By Michael Kelsey (not verified) on 30 May 2017 #permalink

@fred #15: You asked, "I was curious as to how one would tell the difference between a heavy neutron star within an extraordinarily deep gravity well from a black hole that had full gravitational collapse of the core into a singularity."

In pragmatic terms, it might be difficult, but there's a guaranteed method which works in principle, and which is what is planned for use with the Event Horizon Telescope (type that into Wikipedia to learn more :-).

The answer is that a neutron star or any other compact object other than a black hole, has a physical surface from which its emission originates. A black hole does not have a surface at all (the event horizon, or ergosphere for a spinning BH, is merely a region of space). The difference leads to observable differences for black holes large enough to be imaged in a telescope (hence the EHT connection).

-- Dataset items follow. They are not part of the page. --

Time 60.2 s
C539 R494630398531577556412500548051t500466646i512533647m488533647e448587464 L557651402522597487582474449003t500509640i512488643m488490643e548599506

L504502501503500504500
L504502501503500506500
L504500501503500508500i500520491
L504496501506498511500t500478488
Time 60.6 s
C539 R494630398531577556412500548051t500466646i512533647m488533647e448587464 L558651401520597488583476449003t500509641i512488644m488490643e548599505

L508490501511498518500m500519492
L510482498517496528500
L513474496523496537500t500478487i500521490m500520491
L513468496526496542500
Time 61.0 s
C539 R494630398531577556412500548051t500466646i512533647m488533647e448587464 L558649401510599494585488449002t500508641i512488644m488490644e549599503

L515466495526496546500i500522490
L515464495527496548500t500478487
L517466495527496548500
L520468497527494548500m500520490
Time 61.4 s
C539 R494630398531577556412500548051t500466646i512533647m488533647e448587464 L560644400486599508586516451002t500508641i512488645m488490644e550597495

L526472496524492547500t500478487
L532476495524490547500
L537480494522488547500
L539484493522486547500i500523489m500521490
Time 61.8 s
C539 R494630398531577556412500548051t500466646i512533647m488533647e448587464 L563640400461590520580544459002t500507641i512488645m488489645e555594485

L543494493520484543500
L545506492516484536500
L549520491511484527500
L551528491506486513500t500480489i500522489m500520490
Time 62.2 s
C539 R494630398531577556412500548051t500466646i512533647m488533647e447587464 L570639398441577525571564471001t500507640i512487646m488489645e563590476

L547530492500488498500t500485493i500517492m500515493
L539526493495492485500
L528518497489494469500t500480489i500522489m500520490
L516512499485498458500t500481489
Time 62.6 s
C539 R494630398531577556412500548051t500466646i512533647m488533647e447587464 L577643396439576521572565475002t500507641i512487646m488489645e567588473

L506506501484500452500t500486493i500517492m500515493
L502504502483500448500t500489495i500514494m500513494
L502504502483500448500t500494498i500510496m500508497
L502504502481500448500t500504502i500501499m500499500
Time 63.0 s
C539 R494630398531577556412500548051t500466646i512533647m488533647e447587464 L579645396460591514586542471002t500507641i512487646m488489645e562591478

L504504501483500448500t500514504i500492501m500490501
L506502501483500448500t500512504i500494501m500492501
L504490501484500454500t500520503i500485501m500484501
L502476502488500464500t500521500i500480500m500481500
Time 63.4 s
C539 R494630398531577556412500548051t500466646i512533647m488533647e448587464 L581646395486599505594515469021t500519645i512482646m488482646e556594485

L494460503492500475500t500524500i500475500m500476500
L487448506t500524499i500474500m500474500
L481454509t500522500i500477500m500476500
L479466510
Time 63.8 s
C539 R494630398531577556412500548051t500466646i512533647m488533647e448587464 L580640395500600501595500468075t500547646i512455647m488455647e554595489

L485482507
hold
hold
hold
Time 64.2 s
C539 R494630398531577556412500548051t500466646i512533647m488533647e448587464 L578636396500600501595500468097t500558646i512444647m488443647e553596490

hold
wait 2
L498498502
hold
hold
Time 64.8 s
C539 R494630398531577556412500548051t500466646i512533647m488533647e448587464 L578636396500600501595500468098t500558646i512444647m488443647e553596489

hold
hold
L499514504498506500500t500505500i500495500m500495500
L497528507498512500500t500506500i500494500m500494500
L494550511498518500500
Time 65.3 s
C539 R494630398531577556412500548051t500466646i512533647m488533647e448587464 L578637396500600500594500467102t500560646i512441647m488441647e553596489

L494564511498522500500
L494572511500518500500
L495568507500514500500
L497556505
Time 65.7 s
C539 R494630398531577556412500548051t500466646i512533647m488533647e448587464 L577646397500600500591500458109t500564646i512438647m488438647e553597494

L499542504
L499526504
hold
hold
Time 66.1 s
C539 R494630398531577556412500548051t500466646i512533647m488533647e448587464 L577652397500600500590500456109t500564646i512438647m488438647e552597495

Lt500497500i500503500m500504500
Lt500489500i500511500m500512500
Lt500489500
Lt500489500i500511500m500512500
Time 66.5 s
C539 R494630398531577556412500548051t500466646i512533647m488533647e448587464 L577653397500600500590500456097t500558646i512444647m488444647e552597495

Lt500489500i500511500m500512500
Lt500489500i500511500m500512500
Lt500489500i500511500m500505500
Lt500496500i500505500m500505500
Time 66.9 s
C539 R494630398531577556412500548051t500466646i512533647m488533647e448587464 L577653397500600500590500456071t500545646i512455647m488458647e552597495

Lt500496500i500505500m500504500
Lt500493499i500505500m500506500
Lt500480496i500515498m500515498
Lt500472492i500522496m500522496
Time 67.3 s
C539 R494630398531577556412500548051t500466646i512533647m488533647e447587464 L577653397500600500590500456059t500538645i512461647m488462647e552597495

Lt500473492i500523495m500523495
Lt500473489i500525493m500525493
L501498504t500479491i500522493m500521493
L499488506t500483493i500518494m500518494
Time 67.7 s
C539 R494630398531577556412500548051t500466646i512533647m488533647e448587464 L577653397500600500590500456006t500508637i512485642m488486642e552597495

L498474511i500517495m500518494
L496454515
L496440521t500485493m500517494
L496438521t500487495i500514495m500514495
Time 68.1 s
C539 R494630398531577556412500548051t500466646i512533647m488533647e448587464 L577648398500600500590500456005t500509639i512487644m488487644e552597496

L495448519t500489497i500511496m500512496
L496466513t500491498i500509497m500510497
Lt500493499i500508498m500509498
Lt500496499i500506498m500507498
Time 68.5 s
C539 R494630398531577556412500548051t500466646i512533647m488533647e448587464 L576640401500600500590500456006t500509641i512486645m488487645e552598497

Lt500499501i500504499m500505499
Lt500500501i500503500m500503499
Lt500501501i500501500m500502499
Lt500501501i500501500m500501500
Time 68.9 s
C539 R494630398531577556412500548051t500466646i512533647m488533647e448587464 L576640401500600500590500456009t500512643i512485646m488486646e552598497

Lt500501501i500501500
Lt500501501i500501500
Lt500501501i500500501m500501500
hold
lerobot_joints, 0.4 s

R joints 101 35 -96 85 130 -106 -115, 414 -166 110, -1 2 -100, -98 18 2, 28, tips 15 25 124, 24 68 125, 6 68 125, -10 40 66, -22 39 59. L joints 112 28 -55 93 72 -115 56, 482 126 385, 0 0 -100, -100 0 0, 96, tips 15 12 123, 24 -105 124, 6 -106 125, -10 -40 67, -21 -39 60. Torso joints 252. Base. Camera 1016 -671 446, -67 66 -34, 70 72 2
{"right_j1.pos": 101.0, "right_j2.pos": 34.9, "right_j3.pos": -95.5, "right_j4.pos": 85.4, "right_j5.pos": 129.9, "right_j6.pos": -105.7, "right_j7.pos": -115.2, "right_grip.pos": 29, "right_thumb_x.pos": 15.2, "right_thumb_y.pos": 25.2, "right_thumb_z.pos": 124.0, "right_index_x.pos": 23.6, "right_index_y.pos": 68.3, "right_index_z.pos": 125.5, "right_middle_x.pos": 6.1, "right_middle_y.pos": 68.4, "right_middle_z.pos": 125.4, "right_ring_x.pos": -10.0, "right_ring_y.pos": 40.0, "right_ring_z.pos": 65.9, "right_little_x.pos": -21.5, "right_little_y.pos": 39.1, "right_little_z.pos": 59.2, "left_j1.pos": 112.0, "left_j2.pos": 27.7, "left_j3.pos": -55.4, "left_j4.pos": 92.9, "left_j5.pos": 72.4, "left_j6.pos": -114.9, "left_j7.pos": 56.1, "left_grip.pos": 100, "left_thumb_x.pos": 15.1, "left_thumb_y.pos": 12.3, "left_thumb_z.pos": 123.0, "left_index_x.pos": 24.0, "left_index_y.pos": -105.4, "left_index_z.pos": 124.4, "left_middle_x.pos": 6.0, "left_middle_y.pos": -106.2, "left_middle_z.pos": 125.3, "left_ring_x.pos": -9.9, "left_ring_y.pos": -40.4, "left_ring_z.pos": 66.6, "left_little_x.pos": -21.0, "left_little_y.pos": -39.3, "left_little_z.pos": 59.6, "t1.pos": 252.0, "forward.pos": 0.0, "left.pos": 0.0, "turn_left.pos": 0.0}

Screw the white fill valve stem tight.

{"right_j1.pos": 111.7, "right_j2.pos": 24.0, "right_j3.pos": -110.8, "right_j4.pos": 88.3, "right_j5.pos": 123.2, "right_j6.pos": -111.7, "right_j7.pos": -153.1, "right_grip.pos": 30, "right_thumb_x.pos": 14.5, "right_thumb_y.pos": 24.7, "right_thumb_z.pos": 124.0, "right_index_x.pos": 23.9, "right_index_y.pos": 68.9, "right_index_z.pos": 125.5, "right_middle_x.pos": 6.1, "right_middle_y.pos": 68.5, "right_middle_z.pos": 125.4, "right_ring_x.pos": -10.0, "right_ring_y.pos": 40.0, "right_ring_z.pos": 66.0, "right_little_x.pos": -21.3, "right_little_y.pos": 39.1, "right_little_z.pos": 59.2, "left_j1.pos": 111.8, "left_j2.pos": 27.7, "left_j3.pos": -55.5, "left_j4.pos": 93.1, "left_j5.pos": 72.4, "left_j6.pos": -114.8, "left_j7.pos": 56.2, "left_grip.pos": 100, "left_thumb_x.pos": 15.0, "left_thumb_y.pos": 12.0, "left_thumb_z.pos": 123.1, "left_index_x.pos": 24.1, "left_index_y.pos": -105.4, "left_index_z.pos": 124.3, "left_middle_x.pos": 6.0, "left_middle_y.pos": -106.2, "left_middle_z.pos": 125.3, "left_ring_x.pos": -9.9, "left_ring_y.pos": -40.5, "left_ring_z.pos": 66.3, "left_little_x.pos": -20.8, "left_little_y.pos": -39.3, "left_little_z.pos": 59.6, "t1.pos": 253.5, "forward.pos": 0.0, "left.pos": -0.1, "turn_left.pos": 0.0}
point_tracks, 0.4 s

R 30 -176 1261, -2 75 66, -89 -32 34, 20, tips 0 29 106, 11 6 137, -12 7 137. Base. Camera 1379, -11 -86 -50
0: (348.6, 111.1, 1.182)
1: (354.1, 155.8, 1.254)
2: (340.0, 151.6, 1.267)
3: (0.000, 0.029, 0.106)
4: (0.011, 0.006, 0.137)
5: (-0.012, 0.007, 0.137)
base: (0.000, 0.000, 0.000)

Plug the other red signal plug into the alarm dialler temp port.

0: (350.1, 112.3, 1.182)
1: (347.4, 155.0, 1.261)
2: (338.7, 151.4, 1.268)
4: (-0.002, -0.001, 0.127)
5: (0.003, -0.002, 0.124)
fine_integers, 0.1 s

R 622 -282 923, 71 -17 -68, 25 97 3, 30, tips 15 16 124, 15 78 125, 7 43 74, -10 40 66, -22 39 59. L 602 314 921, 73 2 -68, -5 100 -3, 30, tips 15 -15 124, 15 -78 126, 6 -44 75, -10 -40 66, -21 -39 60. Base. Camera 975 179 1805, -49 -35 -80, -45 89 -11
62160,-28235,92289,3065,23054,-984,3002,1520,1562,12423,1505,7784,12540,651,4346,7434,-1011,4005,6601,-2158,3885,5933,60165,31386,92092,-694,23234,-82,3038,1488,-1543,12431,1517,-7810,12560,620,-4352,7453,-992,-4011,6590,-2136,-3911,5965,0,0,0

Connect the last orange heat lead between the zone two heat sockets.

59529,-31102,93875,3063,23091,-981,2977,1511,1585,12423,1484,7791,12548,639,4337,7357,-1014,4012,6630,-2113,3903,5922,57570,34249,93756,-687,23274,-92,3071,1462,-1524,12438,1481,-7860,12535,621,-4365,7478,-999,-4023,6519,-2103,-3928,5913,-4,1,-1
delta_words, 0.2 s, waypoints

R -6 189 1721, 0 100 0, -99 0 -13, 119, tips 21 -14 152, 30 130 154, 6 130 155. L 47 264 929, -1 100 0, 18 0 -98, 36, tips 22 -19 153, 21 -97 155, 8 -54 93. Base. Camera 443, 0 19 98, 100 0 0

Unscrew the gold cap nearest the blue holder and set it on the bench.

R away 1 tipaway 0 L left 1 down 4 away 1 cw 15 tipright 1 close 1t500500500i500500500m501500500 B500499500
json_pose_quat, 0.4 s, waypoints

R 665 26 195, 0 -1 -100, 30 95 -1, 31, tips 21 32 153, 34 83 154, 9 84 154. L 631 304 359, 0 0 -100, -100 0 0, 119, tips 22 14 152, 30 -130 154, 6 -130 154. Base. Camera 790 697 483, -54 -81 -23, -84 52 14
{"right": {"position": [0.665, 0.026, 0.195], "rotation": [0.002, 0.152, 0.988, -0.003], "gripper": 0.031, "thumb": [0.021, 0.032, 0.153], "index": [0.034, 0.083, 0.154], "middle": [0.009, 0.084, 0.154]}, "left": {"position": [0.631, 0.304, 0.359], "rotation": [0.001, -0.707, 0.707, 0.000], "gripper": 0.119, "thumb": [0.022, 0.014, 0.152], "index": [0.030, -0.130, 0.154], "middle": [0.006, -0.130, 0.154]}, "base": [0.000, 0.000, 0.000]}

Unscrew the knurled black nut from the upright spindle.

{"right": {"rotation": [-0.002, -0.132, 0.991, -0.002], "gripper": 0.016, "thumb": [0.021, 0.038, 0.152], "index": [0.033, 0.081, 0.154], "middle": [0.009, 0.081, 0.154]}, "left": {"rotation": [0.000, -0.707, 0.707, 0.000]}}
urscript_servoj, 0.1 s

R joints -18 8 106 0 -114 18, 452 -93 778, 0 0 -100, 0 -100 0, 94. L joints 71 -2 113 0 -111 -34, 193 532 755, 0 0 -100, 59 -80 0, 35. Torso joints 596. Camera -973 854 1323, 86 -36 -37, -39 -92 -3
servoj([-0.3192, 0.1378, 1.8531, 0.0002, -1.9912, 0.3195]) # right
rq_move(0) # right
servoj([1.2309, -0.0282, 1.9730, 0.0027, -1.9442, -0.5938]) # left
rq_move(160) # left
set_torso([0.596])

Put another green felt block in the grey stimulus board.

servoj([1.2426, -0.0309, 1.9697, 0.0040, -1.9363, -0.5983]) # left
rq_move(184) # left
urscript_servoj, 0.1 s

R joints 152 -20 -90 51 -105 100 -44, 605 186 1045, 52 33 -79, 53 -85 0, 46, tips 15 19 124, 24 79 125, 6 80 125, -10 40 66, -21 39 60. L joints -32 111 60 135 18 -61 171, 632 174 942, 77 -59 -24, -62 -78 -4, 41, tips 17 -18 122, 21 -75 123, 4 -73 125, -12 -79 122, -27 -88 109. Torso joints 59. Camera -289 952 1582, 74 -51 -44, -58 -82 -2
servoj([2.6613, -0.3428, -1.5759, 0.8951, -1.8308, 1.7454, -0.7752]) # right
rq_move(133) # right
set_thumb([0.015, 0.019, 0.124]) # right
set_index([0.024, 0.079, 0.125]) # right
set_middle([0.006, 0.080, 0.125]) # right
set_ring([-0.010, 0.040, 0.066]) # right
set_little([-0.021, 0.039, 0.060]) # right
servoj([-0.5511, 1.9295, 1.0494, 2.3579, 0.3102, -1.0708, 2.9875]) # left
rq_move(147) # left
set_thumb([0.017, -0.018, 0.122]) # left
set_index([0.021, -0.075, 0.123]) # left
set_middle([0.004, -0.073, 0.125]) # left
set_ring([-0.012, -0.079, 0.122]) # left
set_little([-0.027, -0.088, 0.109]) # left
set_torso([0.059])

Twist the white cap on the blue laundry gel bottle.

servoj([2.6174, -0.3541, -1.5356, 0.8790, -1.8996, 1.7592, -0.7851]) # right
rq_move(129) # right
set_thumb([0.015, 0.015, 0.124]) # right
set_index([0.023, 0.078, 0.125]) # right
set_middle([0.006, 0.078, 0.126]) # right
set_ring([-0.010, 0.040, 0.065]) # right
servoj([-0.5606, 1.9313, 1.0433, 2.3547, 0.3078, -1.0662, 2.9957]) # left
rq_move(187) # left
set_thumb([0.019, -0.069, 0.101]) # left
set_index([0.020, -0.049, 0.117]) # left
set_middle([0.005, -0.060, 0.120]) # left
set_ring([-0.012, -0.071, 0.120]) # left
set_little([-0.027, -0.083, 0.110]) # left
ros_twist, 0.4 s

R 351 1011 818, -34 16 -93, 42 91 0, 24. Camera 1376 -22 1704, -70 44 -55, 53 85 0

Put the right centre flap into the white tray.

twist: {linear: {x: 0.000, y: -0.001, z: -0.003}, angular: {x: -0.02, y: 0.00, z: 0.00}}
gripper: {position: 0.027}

By Michael Kelsey (not verified) on 30 May 2017 #permalink

CFT:

Before we go traipsing around on Mars, why don’t we perfect this technology of ‘automated’ construction relatively nearby, like on earth in some desert first

We should definitely have such tech perfected (well...highly confident it works) before we spend $billions shipping it to Mars. No question there. However give the long lead times for mars launches, and the fact that swapping out software and chips is only part of the R&D required, I'd say we should probably do both in parallel as smartly as we can. THat is to say, get a best estimate on how long it might take to develop the control systems. Plan for a launch window some time after that. And spend the time between now and that launch window working furiously to bring the vehicles, hardware, software, rocket, landing technology etc. all to full development.

IOW yes I think caution is warranted in the development. But it might be overcautious to wait until we've complete and utterly finished the development of the automation systems before starting to work on all the other stuff or (before) starting the launch planning. Instead, work all these R&D pathways in parallel.

Being a retired web nerd I was interested in the 'Forbes does not load' issue commented on above. I run Windows 7. I have Firefox, Chrome, Safari & IE loaded.
One of the interesting things I see is that Forbes does a redirect form "http://www.forbes.com" to "https://www.forbes.com". This switch to the 'secure' version in which user communications between server and client are done using SSL (Secure Sockets Layer) appears to fail on Safari for Windows. Since the website design forces the switch, there is no way to load the unsecure website. Safari consistently fails when the switch is performed. Since all browsers implement the http and https standards as they see fit, the only solution to Michael Kelsey's problem is to switch platforms and use Chrome. An ugly solution but getting Forbes' IT department to fix the problem may not happen in our lifetime!

By John C Schaefer (not verified) on 04 Jun 2017 #permalink

Going to Mars: I agree that we've already done all of the basic "research" that we need to send people to Mars (or to the Moon) to survive and thrive for the long term. We know what's needed. What still needs to be done is ENGINEERING. It's not enough to make it "possible"; it needs to be reliable, with redundant systems already in place for when stuff breaks - because Murphy assures is that things WILL break , and at the worst possible moment.